$$\int_{-\pi}^{\pi} |\pi - |x|| \, dx$$ is equal to

We are asked to evaluate the definite integral

$$I=\int_{-\pi}^{\pi}\,|\;\pi-|x|\;|\,dx.$$

First, notice that the integrand contains the expression $$|x|.$$ This quantity depends only on the distance of $$x$$ from the origin, so it is an even function; that is, $$|{-x}|=|x|.$$ Now the outer absolute-value sign encloses $$\pi-|x|,$$ and the entire function $$|\pi-|x||$$ therefore also depends only on $$|x|.$$ Consequently the whole integrand is even:

$$|\pi-|{-x}||=|\pi-|x||.$$

For an even function $$f(x),$$ the standard property of definite integrals tells us

$$\int_{-a}^{a} f(x)\,dx = 2\int_{0}^{a} f(x)\,dx.$$

We apply this with $$a=\pi$$ and $$f(x)=|\pi-|x||.$$ Therefore,

$$I = 2\int_{0}^{\pi} |\pi-|x||\,dx.$$

Inside the interval $$0\le x\le\pi,$$ we have $$|x|=x.$$ Since $$x\le\pi,$$ the difference $$\pi-x$$ is non-negative, so the inner absolute value does not alter the sign.
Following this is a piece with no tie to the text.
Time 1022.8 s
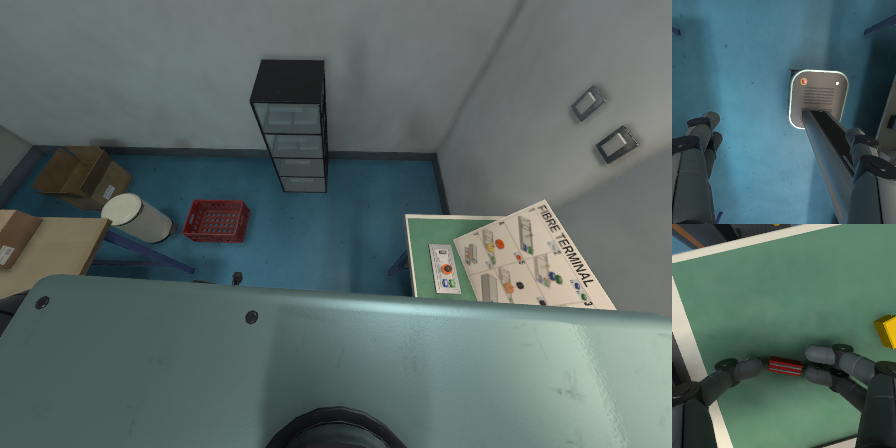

Thus, on $$[0,\pi]$$

$$|\pi-|x|| = |\pi - x| = \pi - x.$$

Substituting this simplified form into the integral, we get

$$I = 2\int_{0}^{\pi} (\pi - x)\,dx.$$

We now integrate term by term. The antiderivative of a constant $$\pi$$ is $$\pi x,$$ and the antiderivative of $$x$$ is $$\dfrac{x^{2}}{2}.$$ Hence, using the Fundamental Theorem of Calculus,

$$\int_{0}^{\pi} (\pi - x)\,dx = \left[\pi x - \frac{x^{2}}{2}\right]_{0}^{\pi}.$$

Evaluating at the limits, we have

$$\left[\pi x - \frac{x^{2}}{2}\right]_{0}^{\pi} = \left(\pi\cdot\pi - \frac{\pi^{2}}{2}\right) - \left(\pi\cdot 0 - \frac{0^{2}}{2}\right) = \pi^{2} - \frac{\pi^{2}}{2} = \frac{\pi^{2}}{2}.$$

Now we multiply by the outer factor of $$2$$ that came from the even-function property:

$$I = 2 \times \frac{\pi^{2}}{2} = \pi^{2}.$$

Hence, the correct answer is Option 3.